Gulethu no sabía cuándo las cosas empezaron a irse al traste. ¿Hacía diez años? ¿Doce? La pubertad perturbada, actos salvajes, incandescentes, ¿fue su hermana, su prima? Gulethu ya no se acordaba. De nada. Una inhibición que se había tragado hasta su propia superficie. El iceberg flotaba hoy al capricho de la corriente, sin rumbo ni piloto.
La tradición zulú mandaba que las personas culpables de incesto se pudrieran vivas. Sonamuzi: el pecado de familia, del que era culpable. «No es culpa mía», gritaba en la oscuridad: era la maldición que pesaba sobre él, y esas pequeñas brujas asquerosas que lo habían engañado. La ufufuyane las volvía locas. Sexualmente fuera de control. La ufufuyane, la enfermedad que afectaba a las muchachas y se abatía sobre él. El peligro estaba en todas partes, bastaba ver sus contoneos cuando volvían de buscar agua, sus pechos grandes y pesados que se desnudaban al sol, y sus sonrisas, que te atrapaban en el camino como en una tela de araña… Gulethu había sido su víctima, su presa, y no al revés, como lo había decretado el jefe de la aldea: la ufufuyane era la causante de todo, la ufufuyane que habían enviado los espíritus para engañarlo. Pero nadie lo había escuchado. Lo habían echado de la aldea: «¡Que se pudra vivo!».
Habrían podido degollarlo como a un cebú sacrificado, despellejarlo para recordarle la fuerza del tabú ancestral, pero los vecinos de la aldea habían preferido dejar que se descompusiera lentamente, obedeciendo a la tradición. Gulethu había llegado a la ciudad, o al menos a sus townships, donde otros antes que él se habían mezclado con la basura.
El poder del sonamuzi era muy fuerte: la umqolan, la bruja a la que había consultado, lo sabía bien. Alguien le había hablado de ella, Tonkia, una vieja desdentada que elaboraba brebajes y que, según decían, se relacionaba con los espíritus contrarios. La umqolan conocía su maldición.
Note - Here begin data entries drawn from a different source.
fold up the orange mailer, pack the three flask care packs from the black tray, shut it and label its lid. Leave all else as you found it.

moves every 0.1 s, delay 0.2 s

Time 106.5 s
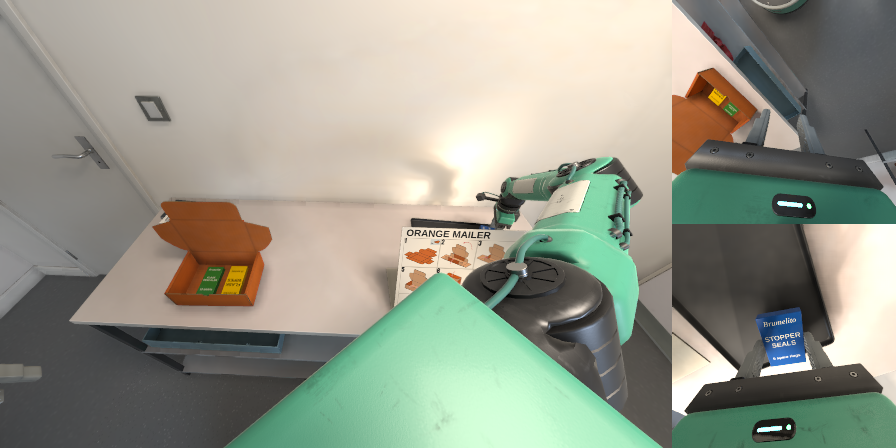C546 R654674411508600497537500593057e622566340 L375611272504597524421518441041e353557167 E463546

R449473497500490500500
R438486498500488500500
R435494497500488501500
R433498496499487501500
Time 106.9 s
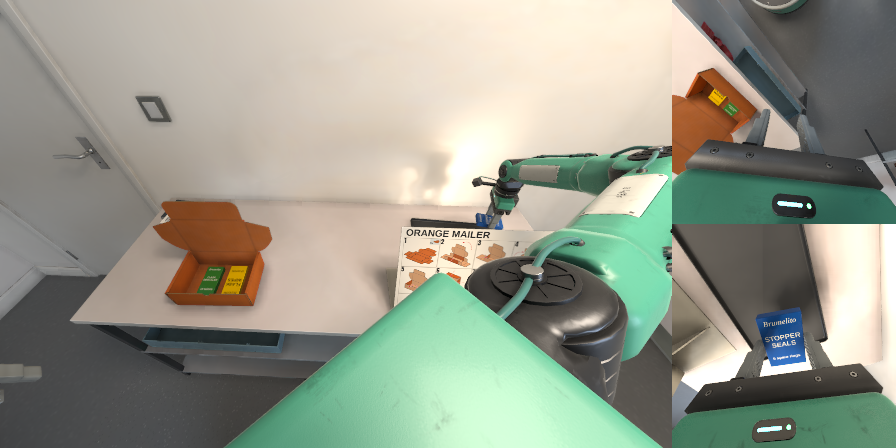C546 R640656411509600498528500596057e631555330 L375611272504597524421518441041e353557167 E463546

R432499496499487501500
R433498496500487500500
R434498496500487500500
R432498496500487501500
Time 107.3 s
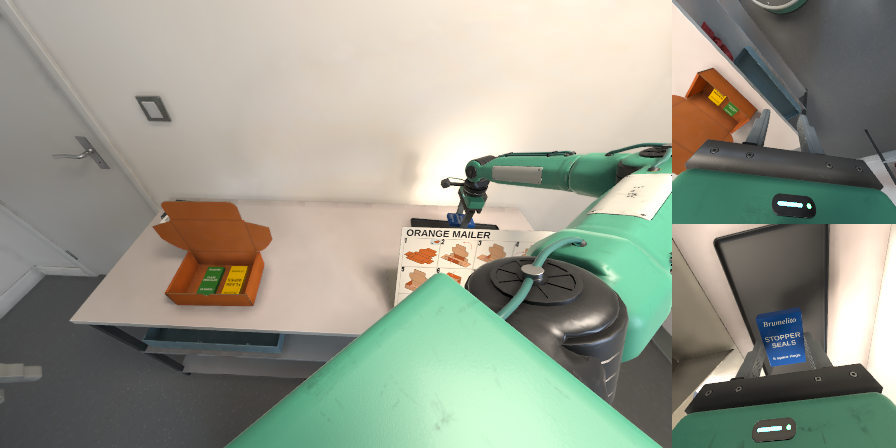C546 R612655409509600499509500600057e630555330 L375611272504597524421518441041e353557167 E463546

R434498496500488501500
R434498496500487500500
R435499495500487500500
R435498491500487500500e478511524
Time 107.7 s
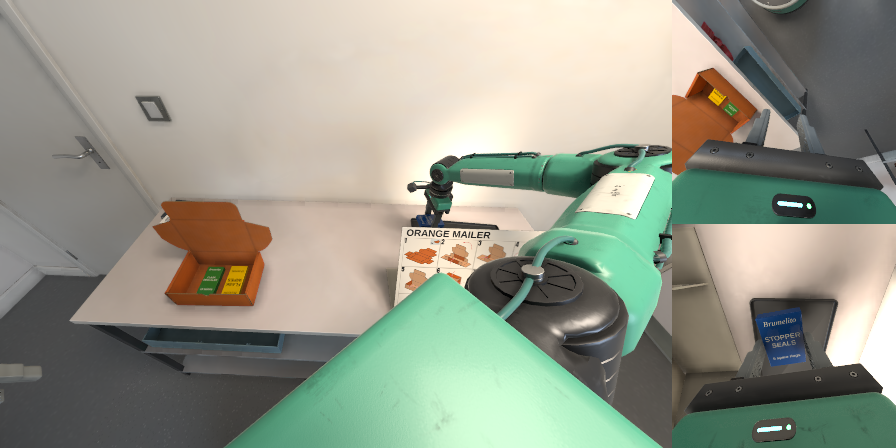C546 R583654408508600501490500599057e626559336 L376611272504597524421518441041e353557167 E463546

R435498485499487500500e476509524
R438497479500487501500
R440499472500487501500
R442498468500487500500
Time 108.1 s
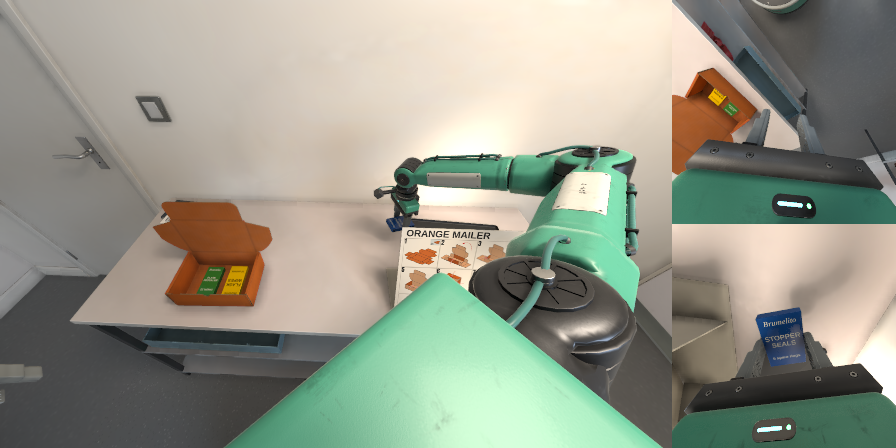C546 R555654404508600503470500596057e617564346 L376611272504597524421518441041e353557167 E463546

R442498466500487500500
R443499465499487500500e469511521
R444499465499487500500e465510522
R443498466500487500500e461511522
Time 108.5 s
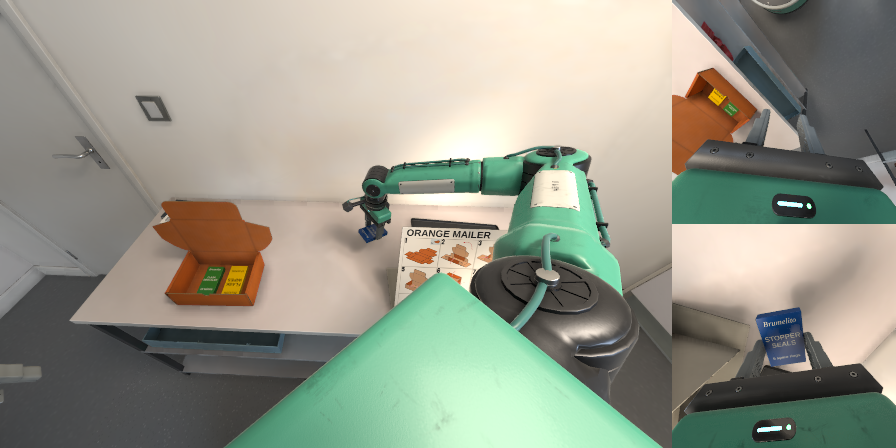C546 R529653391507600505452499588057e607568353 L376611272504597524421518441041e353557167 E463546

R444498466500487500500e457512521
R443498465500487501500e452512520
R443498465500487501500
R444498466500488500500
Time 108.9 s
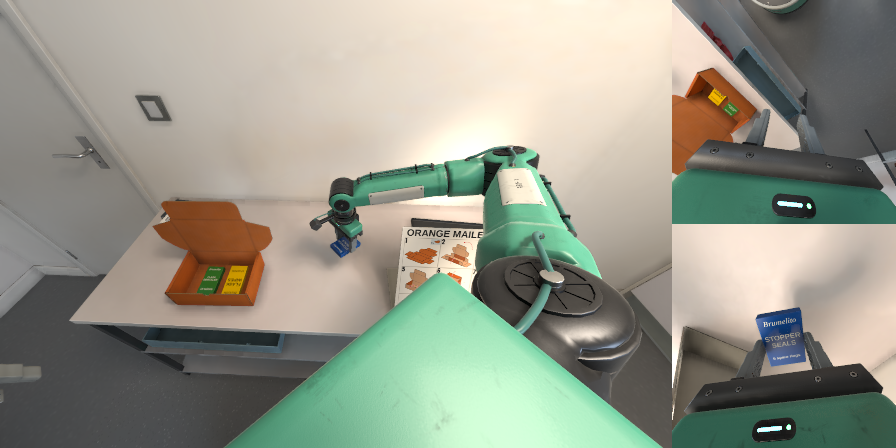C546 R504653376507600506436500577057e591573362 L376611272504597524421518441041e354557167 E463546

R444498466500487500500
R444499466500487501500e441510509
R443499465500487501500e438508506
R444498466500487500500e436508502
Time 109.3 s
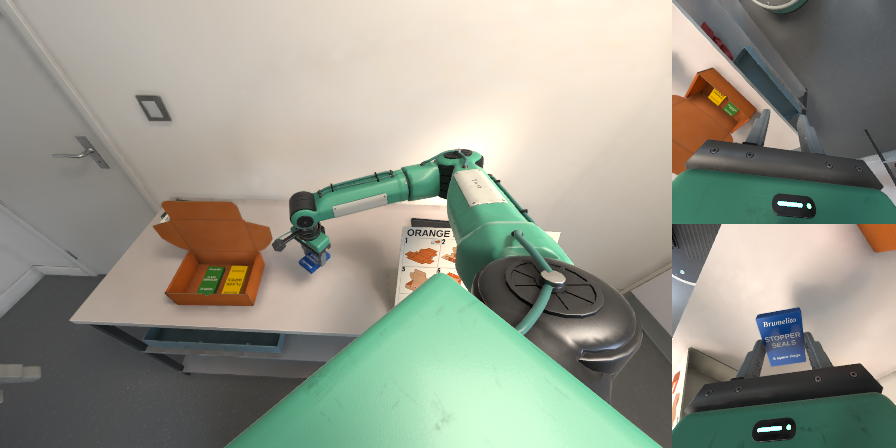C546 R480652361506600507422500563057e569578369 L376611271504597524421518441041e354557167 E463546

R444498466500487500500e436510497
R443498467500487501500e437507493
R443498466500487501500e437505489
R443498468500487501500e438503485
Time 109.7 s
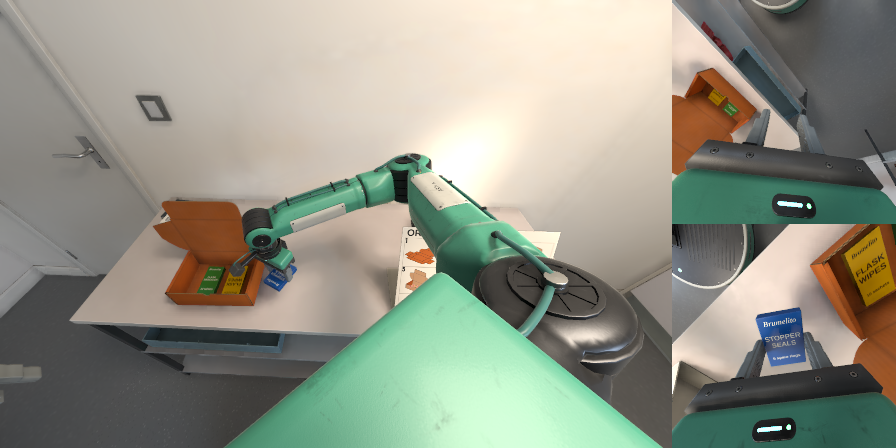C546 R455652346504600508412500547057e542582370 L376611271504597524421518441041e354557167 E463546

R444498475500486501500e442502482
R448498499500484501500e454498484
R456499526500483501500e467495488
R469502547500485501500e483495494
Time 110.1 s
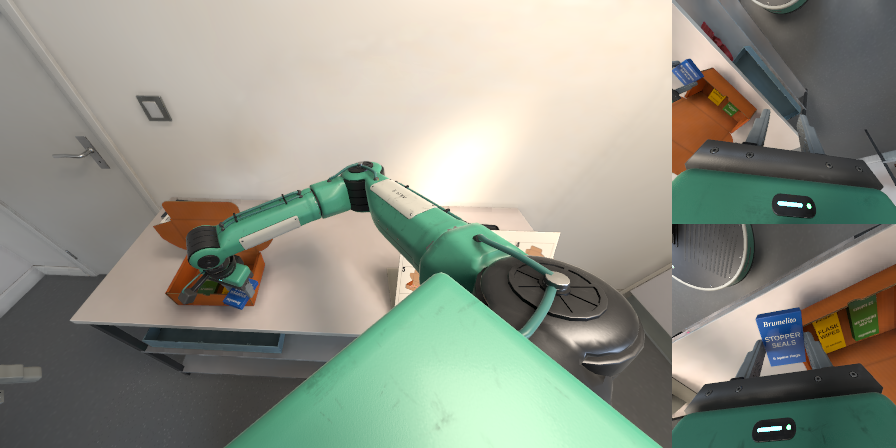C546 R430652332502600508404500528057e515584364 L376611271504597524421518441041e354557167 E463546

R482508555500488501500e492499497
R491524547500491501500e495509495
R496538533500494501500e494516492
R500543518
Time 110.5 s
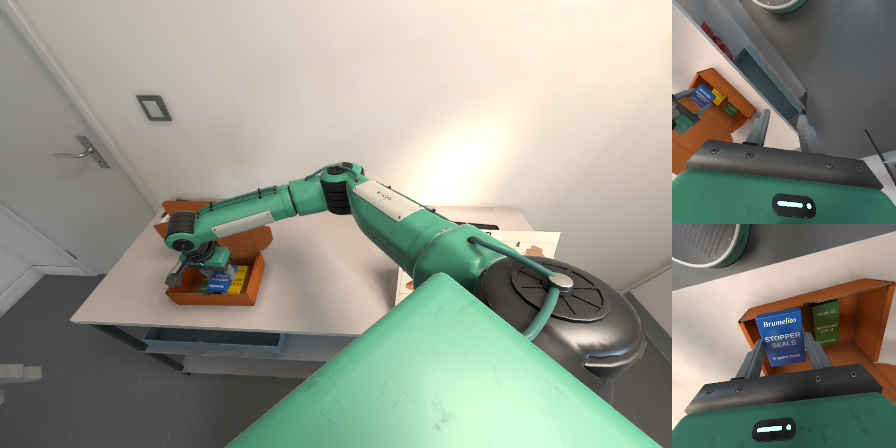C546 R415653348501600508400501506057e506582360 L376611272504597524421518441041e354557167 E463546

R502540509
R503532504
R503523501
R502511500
Ya había curado a otros aquejados del mismo mal. Ella ahuyentaría el pecado de familia que pesaba sobre sus noches. Elaboraría un nuti para él, una pócima mágica que lo alejaría de su destino. Gulethu no se pudriría. Todavía no. Una joven blanca lo salvaría. Cualquiera, con tal de que fuera virgen. Bastaba con que Gulethu le trajera el esperma que la había desflorado.
Gulethu lo había preparado todo minuciosamente. Le había prometido mucho al joven Ramphele, sin contárselo todo. Había salido como él esperaba, hasta que la maldita asquerosa se puso a gritar: gritos de perra en celo. La ufufuyane la había alcanzado a ella también: zulúes, mestizas o blancas, las perras estaban todas poseídas. Nunca una joven virgen habría abierto las piernas así, ni habría proferido todos esos disparates: los espíritus adversos habían intervenido, antes de que Gulethu tuviera la más mínima oportunidad de elaborar su nuti.
Había tratado de contenerla, pero la maldita gritaba a más no poder…
Los gritos lo despertaron, sobresaltado. Gulethu se incorporó, con los ojos abiertos de par en par. Un sudor frío le inundaba el rostro, jadeaba, entre dos mundos, y apenas distinguía las paredes decrépitas del cobertizo. Pronto vio los jergones repartidos por el suelo, a los otros roncando, y volvió a la realidad… No, no lo habían despertado los gritos de la chica: era la umqolan, que lo advertía de un peligro.
Stan estaba muerto, pero los policías podían interrogar a su hermano en la cárcel. Podían venir a husmear a la playa… El Gato no debía enterarse: jamás.